Two cases are currently pending before the Supreme Court of New Mexico.  The general issue presented for decision in both KMart and Sonic is whether or not the New Mexico Gross Receipts Tax, not the Compensating Tax, is applicable to a sale of an intangible right, a license, for use in New Mexico when the sale occurred outside of New Mexico.  If the decisions of the lower tribunals are affirmed, these cases are probably headed to the United States Supreme Court because they involve a significant issue regarding the ability of the State to apply its in-state tax to transactions that occur outside the State of New Mexico.

 

      Testimony on Tax Expenditures Budget

 

A tax expenditure budget is a document that is intended to be a useful source of information that will allow the legislative body to subject indirect “expenditures” of public resources to the same degree of scrutiny as direct expenditures of public funds.  The major issue, of course, is the determination of the standard against which these expenditures are measured.  More than 60% of the states use such a document in some form.  Would a tax expenditure budget be useful in New Mexico?

 

      Property Tax Comparison Study

 

New Mexico’s property taxes are low.
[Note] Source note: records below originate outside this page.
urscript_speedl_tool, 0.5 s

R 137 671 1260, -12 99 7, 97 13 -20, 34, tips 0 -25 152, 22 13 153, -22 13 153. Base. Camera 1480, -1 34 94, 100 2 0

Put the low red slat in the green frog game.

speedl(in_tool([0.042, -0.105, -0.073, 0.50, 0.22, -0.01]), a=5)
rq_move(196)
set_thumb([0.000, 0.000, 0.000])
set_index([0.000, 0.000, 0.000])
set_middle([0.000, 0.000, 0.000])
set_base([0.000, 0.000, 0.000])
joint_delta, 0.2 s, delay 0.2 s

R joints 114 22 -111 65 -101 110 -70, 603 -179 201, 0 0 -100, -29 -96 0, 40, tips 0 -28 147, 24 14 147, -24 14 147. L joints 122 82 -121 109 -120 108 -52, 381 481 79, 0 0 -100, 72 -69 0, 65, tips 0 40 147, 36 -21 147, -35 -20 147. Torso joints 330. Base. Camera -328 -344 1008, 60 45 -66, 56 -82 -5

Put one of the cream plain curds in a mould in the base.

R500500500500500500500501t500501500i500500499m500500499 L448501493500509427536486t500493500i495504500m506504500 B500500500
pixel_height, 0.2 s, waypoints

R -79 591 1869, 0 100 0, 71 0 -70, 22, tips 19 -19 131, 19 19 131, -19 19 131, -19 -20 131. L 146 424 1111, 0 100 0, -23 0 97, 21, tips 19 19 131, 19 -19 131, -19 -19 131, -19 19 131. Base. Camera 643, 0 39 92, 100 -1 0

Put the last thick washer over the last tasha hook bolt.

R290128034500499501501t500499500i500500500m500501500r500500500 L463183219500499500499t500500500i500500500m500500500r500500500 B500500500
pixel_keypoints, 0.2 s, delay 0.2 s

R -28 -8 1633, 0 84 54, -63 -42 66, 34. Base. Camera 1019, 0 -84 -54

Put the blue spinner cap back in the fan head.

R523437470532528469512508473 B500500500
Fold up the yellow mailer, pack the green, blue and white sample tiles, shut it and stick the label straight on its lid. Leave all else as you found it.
But the truth of that statement depends on the details.  In some instances, maybe we are not as low as is presumed. The study examines these details as to taxes imposed by size, classification and location of property. The effective tax rate paid by taxpayers within in New Mexico is, in fact, different based on these factors and in some cases higher than our neighbors. Once the differences in effective tax rates are revealed, do they make any difference in people’s behavior?

 

      Pyramiding of the Gross Receipts Tax Study

 

Paying tax on purchases of business inputs that produce taxable sales, “pyramiding”, is still an issue in New Mexico.  The tax on business inputs produces almost 750 million dollars annually for the state and impacts different sectors of the New Mexico economy differently. Pyramiding of transaction taxes happens in every state, but the issue may be more acute when the tax base is broad, as the base is in New Mexico.